Children received hydroxyurea at a fixed dose (94 children; mean [±SD] age, 4.6±1.0 years) or with dose escalation (93 children; mean age, 4.8±0.9 years); the mean doses were 19.2±1.8 mg per kilogram per day and 29.5±3.6 mg per kilogram per day, respectively. The data and safety monitoring board halted the trial when the numbers of clinical events were significantly lower among children receiving escalated dosing than among those receiving a fixed dose.

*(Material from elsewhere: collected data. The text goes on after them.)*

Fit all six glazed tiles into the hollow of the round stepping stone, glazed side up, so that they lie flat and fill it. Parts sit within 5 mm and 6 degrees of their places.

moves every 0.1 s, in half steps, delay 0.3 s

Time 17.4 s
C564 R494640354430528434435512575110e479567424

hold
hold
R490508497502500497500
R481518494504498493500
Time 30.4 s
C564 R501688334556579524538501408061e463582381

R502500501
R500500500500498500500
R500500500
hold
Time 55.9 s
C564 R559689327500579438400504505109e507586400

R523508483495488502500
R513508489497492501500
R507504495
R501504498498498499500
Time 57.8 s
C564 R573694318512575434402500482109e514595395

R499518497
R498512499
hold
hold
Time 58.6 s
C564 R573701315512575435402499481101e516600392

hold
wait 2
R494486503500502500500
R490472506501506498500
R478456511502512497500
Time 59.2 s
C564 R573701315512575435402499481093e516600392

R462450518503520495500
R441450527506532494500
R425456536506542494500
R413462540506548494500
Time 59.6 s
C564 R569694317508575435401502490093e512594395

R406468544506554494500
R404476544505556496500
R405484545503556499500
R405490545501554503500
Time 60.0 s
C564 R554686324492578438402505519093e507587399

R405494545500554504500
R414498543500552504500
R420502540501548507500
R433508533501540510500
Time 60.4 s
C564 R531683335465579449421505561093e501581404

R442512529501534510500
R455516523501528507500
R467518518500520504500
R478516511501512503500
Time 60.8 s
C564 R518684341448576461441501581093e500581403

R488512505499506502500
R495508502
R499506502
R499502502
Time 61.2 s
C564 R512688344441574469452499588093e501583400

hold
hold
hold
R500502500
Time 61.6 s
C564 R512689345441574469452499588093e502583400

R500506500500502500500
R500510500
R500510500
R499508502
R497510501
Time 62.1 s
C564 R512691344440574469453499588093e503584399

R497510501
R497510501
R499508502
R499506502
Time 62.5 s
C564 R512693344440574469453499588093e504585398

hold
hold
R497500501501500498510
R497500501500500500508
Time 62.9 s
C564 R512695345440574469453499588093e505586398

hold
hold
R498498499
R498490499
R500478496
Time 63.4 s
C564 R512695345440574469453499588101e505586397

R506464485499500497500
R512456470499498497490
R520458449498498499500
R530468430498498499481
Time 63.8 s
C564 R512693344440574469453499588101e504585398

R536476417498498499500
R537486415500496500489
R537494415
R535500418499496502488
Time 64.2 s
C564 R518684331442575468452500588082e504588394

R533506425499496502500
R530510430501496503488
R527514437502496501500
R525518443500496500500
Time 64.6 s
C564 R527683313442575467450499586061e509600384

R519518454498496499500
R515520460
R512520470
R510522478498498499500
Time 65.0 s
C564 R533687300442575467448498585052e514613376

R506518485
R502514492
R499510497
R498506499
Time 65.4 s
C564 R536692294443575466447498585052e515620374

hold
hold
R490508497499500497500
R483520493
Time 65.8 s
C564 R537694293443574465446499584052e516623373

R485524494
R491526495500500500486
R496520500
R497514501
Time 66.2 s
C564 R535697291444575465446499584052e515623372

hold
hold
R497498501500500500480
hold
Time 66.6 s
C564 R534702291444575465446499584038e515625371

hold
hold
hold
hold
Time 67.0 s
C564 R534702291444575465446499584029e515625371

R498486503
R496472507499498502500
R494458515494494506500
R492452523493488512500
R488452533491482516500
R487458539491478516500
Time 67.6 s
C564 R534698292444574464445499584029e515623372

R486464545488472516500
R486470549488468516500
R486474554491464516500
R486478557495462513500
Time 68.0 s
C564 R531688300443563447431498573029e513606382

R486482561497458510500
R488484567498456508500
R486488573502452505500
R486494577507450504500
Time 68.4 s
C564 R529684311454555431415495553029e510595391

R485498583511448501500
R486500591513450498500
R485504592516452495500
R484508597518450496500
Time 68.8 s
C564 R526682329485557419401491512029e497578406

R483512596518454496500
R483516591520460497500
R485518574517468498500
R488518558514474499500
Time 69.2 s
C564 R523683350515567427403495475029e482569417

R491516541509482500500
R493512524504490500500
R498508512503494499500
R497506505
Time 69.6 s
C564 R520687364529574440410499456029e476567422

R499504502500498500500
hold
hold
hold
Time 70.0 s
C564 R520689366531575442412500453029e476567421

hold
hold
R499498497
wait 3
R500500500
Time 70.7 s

At trial closure, 86% of the children in the dose-escalation group had reached the primary-outcome thresholds, as compared with 37% of the children in the fixed-dose group (P<0.001). Children in the dose-escalation group had fewer sickle cell–related adverse events (incidence rate ratio, 0.43; 95% confidence interval [CI], 0.34 to 0.54), vaso-occlusive pain crises (incidence rate ratio, 0.43; 95% CI, 0.34 to 0.56), cases of acute chest syndrome or pneumonia (incidence rate ratio, 0.27; 95% CI, 0.11 to 0.56), transfusions (incidence rate ratio, 0.30; 95% CI, 0.20 to 0.43), and hospitalizations (incidence rate ratio, 0.21; 95% CI, 0.13 to 0.34). Laboratory-confirmed dose-limiting toxic effects were similar in the two groups, and there were no cases of severe neutropenia or thrombocytopenia.

Conclusions

Among children with sickle cell anemia in sub-Saharan Africa, hydroxyurea with dose escalation had superior clinical efficacy to that of fixed-dose hydroxyurea, with equivalent safety. (Funded by the Doris Duke Charitable Foundation and the Cincinnati Children’s Research Foundation; NOHARM MTD ClinicalTrials.gov number, NCT03128515.)

中文翻译：

撒哈拉以南非洲镰状细胞贫血的羟基脲剂量升高。

背景

羟基脲在撒哈拉以南非洲镰状细胞性贫血儿童中被证明具有安全性，可行性和有效性，研究表明血管闭塞事件的发生率降低，死亡率降低。剂量标准尚未确定，但是逐步增加到最大耐受剂量是否会带来超过治疗相关毒性作用的临床益处尚不清楚。

方法

在一项随机，双盲试验中，我们比较了固定剂量（每天每千克体重约20毫克）和剂量递增（每天每千克约30毫克）的羟基脲。主要结局是24个月后每分升9.0 g或更高的血红蛋白水平或24％或更高的胎儿血红蛋白水平。次要结果包括疟疾，血管闭塞性危机和严重不良事件的发生率。

结果

儿童接受固定剂量的羟基脲（94名儿童；平均[±SD]年龄，4.6±1.0岁）或剂量递增（93名儿童；平均年龄，4.8±0.9岁）；平均剂量分别为每公斤每天19.2±1.8 mg和每公斤每天29.5±3.6 mg。当接受逐步加药的儿童的临床事件数量明显少于接受固定剂量的儿童的临床事件数量时，数据和安全监控委员会终止了试验。在试验结束时，剂量递增组的儿童中有86％达到了主要结果阈值，而固定剂量组的儿童中则达到了37％（P <0.001）。剂量增加组中的儿童与镰状细胞相关的不良事件较少（发生率比率为0.43； 95％的置信区间[CI]为0.34至0.54），血管闭塞性疼痛危象（发生率比率为0.43; 95％CI，0.34至0.56），急性胸腔综合征或肺炎病例（发生率，0.27; 95％CI，0.11至0.56），输血（发生率，0.30; 95％CI，0.20至0.43），和住院（发生率，0.21; 95％CI，0.13至0.34）。实验室确认的剂量限制毒性作用在两组中相似，并且没有严重的中性粒细胞减少或血小板减少的病例。